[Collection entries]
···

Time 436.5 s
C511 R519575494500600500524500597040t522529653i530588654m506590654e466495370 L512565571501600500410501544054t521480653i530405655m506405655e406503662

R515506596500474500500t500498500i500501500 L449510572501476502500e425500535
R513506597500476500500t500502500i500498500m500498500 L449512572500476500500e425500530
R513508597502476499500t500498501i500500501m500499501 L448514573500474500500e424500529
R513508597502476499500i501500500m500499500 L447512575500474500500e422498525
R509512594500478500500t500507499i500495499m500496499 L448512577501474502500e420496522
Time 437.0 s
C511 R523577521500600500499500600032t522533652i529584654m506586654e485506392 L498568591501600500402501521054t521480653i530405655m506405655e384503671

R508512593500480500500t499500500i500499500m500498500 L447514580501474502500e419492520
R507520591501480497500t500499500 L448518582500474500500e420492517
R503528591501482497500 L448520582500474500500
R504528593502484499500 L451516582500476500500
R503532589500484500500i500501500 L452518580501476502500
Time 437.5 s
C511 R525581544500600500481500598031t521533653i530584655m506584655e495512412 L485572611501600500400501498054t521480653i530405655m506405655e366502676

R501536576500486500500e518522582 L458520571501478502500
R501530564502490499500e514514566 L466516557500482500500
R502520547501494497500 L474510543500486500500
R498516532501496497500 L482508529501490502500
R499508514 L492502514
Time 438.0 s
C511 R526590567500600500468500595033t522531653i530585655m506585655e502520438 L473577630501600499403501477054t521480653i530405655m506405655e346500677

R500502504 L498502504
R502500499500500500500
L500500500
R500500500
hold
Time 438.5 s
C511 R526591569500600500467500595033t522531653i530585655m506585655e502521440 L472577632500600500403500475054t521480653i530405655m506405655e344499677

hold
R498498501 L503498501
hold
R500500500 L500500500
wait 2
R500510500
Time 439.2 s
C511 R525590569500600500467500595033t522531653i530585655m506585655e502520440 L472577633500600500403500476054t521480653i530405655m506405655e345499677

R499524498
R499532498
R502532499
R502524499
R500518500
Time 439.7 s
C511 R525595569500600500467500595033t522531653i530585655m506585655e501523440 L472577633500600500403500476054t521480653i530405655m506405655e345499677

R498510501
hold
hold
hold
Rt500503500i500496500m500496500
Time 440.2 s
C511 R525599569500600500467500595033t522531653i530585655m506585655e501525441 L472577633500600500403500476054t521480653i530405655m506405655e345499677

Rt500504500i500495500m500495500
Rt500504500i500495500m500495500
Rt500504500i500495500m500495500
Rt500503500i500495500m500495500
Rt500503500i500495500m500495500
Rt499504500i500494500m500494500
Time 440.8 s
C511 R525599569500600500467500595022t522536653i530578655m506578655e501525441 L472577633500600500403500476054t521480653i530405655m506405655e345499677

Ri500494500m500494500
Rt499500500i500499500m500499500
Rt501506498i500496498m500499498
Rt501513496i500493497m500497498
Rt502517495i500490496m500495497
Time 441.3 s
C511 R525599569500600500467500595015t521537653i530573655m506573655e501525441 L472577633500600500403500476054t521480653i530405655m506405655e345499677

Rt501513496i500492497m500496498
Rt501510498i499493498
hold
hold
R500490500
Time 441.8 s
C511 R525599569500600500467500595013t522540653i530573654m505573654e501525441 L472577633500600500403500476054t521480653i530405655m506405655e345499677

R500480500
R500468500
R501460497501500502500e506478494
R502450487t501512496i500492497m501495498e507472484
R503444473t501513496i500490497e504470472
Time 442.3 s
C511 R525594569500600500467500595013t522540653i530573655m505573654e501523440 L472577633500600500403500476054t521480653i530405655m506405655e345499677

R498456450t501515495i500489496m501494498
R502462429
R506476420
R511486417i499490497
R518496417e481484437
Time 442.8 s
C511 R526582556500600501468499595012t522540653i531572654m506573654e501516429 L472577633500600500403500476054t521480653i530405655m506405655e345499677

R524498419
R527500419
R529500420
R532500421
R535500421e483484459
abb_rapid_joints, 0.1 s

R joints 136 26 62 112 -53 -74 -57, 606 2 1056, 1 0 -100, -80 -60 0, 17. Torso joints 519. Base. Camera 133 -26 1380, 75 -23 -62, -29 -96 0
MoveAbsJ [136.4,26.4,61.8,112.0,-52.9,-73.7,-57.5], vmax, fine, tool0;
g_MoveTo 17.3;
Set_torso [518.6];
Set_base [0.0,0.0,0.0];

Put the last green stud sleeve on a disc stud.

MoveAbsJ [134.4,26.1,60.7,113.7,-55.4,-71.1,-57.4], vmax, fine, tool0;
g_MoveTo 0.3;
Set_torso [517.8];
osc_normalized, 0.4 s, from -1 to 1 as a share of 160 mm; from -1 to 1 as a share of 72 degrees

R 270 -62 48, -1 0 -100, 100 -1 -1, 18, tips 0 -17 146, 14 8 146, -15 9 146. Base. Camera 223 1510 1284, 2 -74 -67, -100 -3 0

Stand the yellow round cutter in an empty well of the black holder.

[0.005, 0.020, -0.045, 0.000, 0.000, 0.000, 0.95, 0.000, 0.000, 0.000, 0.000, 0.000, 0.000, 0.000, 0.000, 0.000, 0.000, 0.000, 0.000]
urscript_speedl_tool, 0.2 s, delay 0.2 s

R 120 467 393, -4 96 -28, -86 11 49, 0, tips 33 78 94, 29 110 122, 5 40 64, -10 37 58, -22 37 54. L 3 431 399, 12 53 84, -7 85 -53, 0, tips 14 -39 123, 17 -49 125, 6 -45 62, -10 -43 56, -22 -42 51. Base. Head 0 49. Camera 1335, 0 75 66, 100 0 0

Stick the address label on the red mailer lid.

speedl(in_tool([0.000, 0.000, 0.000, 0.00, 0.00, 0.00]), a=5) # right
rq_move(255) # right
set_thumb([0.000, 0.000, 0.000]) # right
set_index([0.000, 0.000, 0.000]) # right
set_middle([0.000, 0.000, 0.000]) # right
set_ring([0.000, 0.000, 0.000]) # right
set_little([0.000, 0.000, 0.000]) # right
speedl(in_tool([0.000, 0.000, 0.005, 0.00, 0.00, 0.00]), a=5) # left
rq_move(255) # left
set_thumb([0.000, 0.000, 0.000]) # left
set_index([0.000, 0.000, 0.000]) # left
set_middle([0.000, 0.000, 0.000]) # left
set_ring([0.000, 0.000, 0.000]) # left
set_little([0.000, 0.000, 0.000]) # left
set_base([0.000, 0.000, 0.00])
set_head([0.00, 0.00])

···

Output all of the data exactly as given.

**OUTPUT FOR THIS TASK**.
Time 436.5 s
C511 R519575494500600500524500597040t522529653i530588654m506590654e466495370 L512565571501600500410501544054t521480653i530405655m506405655e406503662

R515506596500474500500t500498500i500501500 L449510572501476502500e425500535
R513506597500476500500t500502500i500498500m500498500 L449512572500476500500e425500530
R513508597502476499500t500498501i500500501m500499501 L448514573500474500500e424500529
R513508597502476499500i501500500m500499500 L447512575500474500500e422498525
R509512594500478500500t500507499i500495499m500496499 L448512577501474502500e420496522
Time 437.0 s
C511 R523577521500600500499500600032t522533652i529584654m506586654e485506392 L498568591501600500402501521054t521480653i530405655m506405655e384503671

R508512593500480500500t499500500i500499500m500498500 L447514580501474502500e419492520
R507520591501480497500t500499500 L448518582500474500500e420492517
R503528591501482497500 L448520582500474500500
R504528593502484499500 L451516582500476500500
R503532589500484500500i500501500 L452518580501476502500
Time 437.5 s
C511 R525581544500600500481500598031t521533653i530584655m506584655e495512412 L485572611501600500400501498054t521480653i530405655m506405655e366502676

R501536576500486500500e518522582 L458520571501478502500
R501530564502490499500e514514566 L466516557500482500500
R502520547501494497500 L474510543500486500500
R498516532501496497500 L482508529501490502500
R499508514 L492502514
Time 438.0 s
C511 R526590567500600500468500595033t522531653i530585655m506585655e502520438 L473577630501600499403501477054t521480653i530405655m506405655e346500677

R500502504 L498502504
R502500499500500500500
L500500500
R500500500
hold
Time 438.5 s
C511 R526591569500600500467500595033t522531653i530585655m506585655e502521440 L472577632500600500403500475054t521480653i530405655m506405655e344499677

hold
R498498501 L503498501
hold
R500500500 L500500500
wait 2
R500510500
Time 439.2 s
C511 R525590569500600500467500595033t522531653i530585655m506585655e502520440 L472577633500600500403500476054t521480653i530405655m506405655e345499677

R499524498
R499532498
R502532499
R502524499
R500518500
Time 439.7 s
C511 R525595569500600500467500595033t522531653i530585655m506585655e501523440 L472577633500600500403500476054t521480653i530405655m506405655e345499677

R498510501
hold
hold
hold
Rt500503500i500496500m500496500
Time 440.2 s
C511 R525599569500600500467500595033t522531653i530585655m506585655e501525441 L472577633500600500403500476054t521480653i530405655m506405655e345499677

Rt500504500i500495500m500495500
Rt500504500i500495500m500495500
Rt500504500i500495500m500495500
Rt500503500i500495500m500495500
Rt500503500i500495500m500495500
Rt499504500i500494500m500494500
Time 440.8 s
C511 R525599569500600500467500595022t522536653i530578655m506578655e501525441 L472577633500600500403500476054t521480653i530405655m506405655e345499677

Ri500494500m500494500
Rt499500500i500499500m500499500
Rt501506498i500496498m500499498
Rt501513496i500493497m500497498
Rt502517495i500490496m500495497
Time 441.3 s
C511 R525599569500600500467500595015t521537653i530573655m506573655e501525441 L472577633500600500403500476054t521480653i530405655m506405655e345499677

Rt501513496i500492497m500496498
Rt501510498i499493498
hold
hold
R500490500
Time 441.8 s
C511 R525599569500600500467500595013t522540653i530573654m505573654e501525441 L472577633500600500403500476054t521480653i530405655m506405655e345499677

R500480500
R500468500
R501460497501500502500e506478494
R502450487t501512496i500492497m501495498e507472484
R503444473t501513496i500490497e504470472
Time 442.3 s
C511 R525594569500600500467500595013t522540653i530573655m505573654e501523440 L472577633500600500403500476054t521480653i530405655m506405655e345499677

R498456450t501515495i500489496m501494498
R502462429
R506476420
R511486417i499490497
R518496417e481484437
Time 442.8 s
C511 R526582556500600501468499595012t522540653i531572654m506573654e501516429 L472577633500600500403500476054t521480653i530405655m506405655e345499677

R524498419
R527500419
R529500420
R532500421
R535500421e483484459
abb_rapid_joints, 0.1 s

R joints 136 26 62 112 -53 -74 -57, 606 2 1056, 1 0 -100, -80 -60 0, 17. Torso joints 519. Base. Camera 133 -26 1380, 75 -23 -62, -29 -96 0
MoveAbsJ [136.4,26.4,61.8,112.0,-52.9,-73.7,-57.5], vmax, fine, tool0;
g_MoveTo 17.3;
Set_torso [518.6];
Set_base [0.0,0.0,0.0];

Put the last green stud sleeve on a disc stud.

MoveAbsJ [134.4,26.1,60.7,113.7,-55.4,-71.1,-57.4], vmax, fine, tool0;
g_MoveTo 0.3;
Set_torso [517.8];
osc_normalized, 0.4 s, from -1 to 1 as a share of 160 mm; from -1 to 1 as a share of 72 degrees

R 270 -62 48, -1 0 -100, 100 -1 -1, 18, tips 0 -17 146, 14 8 146, -15 9 146. Base. Camera 223 1510 1284, 2 -74 -67, -100 -3 0

Stand the yellow round cutter in an empty well of the black holder.

[0.005, 0.020, -0.045, 0.000, 0.000, 0.000, 0.95, 0.000, 0.000, 0.000, 0.000, 0.000, 0.000, 0.000, 0.000, 0.000, 0.000, 0.000, 0.000]
urscript_speedl_tool, 0.2 s, delay 0.2 s

R 120 467 393, -4 96 -28, -86 11 49, 0, tips 33 78 94, 29 110 122, 5 40 64, -10 37 58, -22 37 54. L 3 431 399, 12 53 84, -7 85 -53, 0, tips 14 -39 123, 17 -49 125, 6 -45 62, -10 -43 56, -22 -42 51. Base. Head 0 49. Camera 1335, 0 75 66, 100 0 0

Stick the address label on the red mailer lid.

speedl(in_tool([0.000, 0.000, 0.000, 0.00, 0.00, 0.00]), a=5) # right
rq_move(255) # right
set_thumb([0.000, 0.000, 0.000]) # right
set_index([0.000, 0.000, 0.000]) # right
set_middle([0.000, 0.000, 0.000]) # right
set_ring([0.000, 0.000, 0.000]) # right
set_little([0.000, 0.000, 0.000]) # right
speedl(in_tool([0.000, 0.000, 0.005, 0.00, 0.00, 0.00]), a=5) # left
rq_move(255) # left
set_thumb([0.000, 0.000, 0.000]) # left
set_index([0.000, 0.000, 0.000]) # left
set_middle([0.000, 0.000, 0.000]) # left
set_ring([0.000, 0.000, 0.000]) # left
set_little([0.000, 0.000, 0.000]) # left
set_base([0.000, 0.000, 0.00])
set_head([0.00, 0.00])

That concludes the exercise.